"It may be unusual to hear this from a scientist, but facts are not enough," said Katharine Hayhoe over the weekend at St. Michael's church in Paris, France. The conference, entitled A Christian Response to Climate Change, was organized by a partnership between A Rocha International, the Lausanne Movement, and the World Evangelical Alliance in light of the world's leaders descending on Paris to set emissions targets to avoid to avoid the most harmful climate impacts that could happen if global temperatures exceed a 2 degrees Celsius increase from pre-industrial times.
Hayhoe's statement wasn't the only thing interesting said at the conference. Among the speakers was Jean-Francois Mouhot, a French evangelical climate activist who argued that just as it's hard for people today to understand how people in times past could justify an economy based on slavery, people in the not too distant future will look back at our times and wonder how we could justify an economy based on fossil fuels. Mouhot pointed out that Jesus condemned the religious leaders of his day who built tombs for the prophets, thinking that they would never stone the prophets like in times past; while in reality they were plotting to kill Jesus. Mouhot's point couldn't have been clearer. We think that we're better than previous generations. We're really not.
There are, of course, many differences between the struggle against slavery and the struggle against fossil fuels. For one thing, there's the matter of intention. Nobody taking their family on a holiday vacation intends to harm their neighbor in the global South, and the process by which our emissions harm others is indirect, passing through the chemical composition of the atmosphere before it wreaks havoc on earthly ecosystems.
There's also the issue of culpability that gets thorny. Though the Industrial Revolution started about 170 years ago, most of the fossil fuel emissions have happened since the 1950's, and have continued unabated long past the point to where the world's top polluters could claim ignorance. We've known for the past 30-40 years the planet is warming, and that humans are causing it. How much should rich industrialized nations compensate poor developing nations for their carbon emissions, and what precisely should be the compensation mechanism to help these nations develop clean energy technologies while adapting to a changing climate of droughts, famines, stronger storms, and sea-level rise?
This is where climate justice comes in. It's also why Katharine Hayhoe, an atmospheric scientist who was an expert reviewer for the Nobel-prize winning Intergovernmental Panel on Climate Change, says that facts are not enough, because science can tell us what the problem is, but it can't tell us what to do about it, because the solution has to do with what's in our hearts. She should know. As a conservative evangelical and a pastor's wife living in Texas, Hayhoe travels and speaks to conservative Christians who wouldn't otherwise listen to a climate scientist because of age-old conflicts between faith and science and their general distrust of government.

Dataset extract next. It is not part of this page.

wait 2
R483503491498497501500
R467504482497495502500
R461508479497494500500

"Polar bears are dying in the Arctic because of melting sea ice, but it's not about the polar bears. It's about the fact that we're next", said Katharine Hayhoe.
She's not alone.
Earlier that morning I snapped a photo of some of my new friends praying for Bishop Efraim M. Tendero, the Secretary General of the World Evangelical Alliance, which represents 600 million evangelicals around the world. Bishop Tendero asked us to pray for strength to communicate the importance of caring for creation to the evangelical world, as well as the urgency of global climate action. And back in the U.S., the National Association of Evangelicals has also gotten on board. In October, the NAE officially passed a resolution affirming the Lausanne Capetown Commitment of 2010, which is a global evangelical statement affirming the need for Christians to adopt lifestyles that renounce habits of consumption that are destructive or polluting, to exert legitimate means to persuade governments to put moral imperatives above political expediency on issues of environmental destruction and potential climate change, and to recognize the calling of Christians who engage in the protection and restoration of the earth's habitats and species through conservation and advocacy.

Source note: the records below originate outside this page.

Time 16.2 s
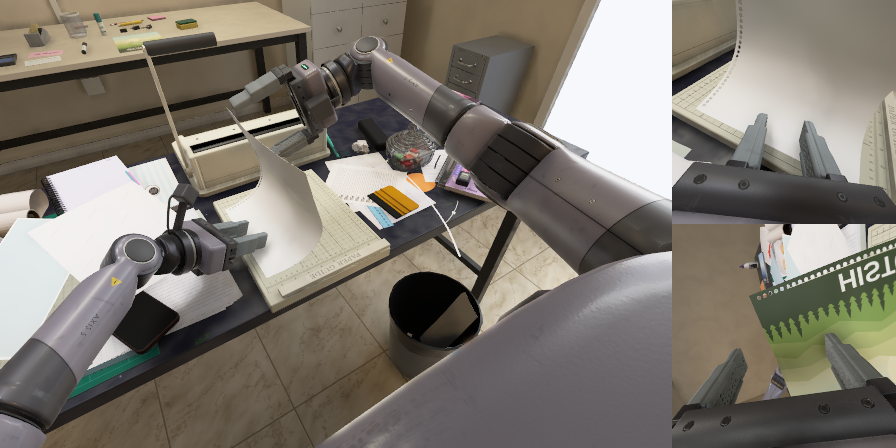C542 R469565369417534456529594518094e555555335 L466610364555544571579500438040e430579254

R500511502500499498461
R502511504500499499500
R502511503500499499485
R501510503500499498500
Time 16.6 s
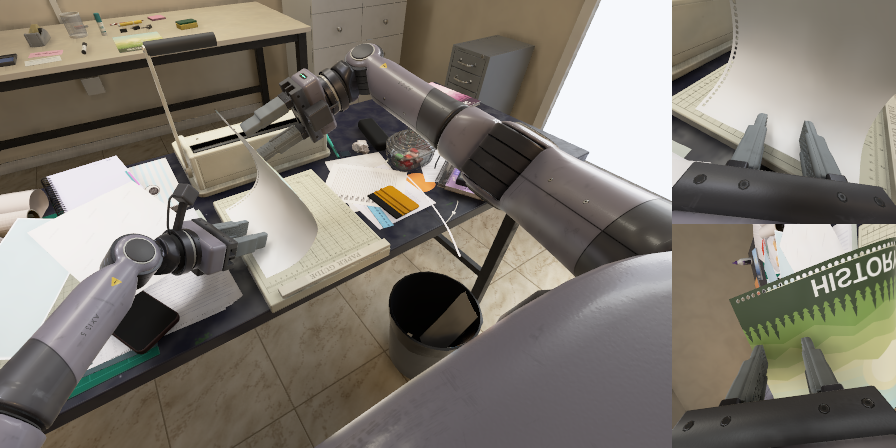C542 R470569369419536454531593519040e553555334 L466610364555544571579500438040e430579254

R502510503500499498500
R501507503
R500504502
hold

While it's unclear whether the framework negotiated by world leaders this week will allow us to avoid the worst effects of climate change, the fact that evangelical leaders are demonstrating their concern for how climate change impacts the poor is very good news. Perhaps the efforts this week of myself and the rest of our group bearing witness to the relevance of the COP 21 negotiations can serve as a sign that the tide is turning.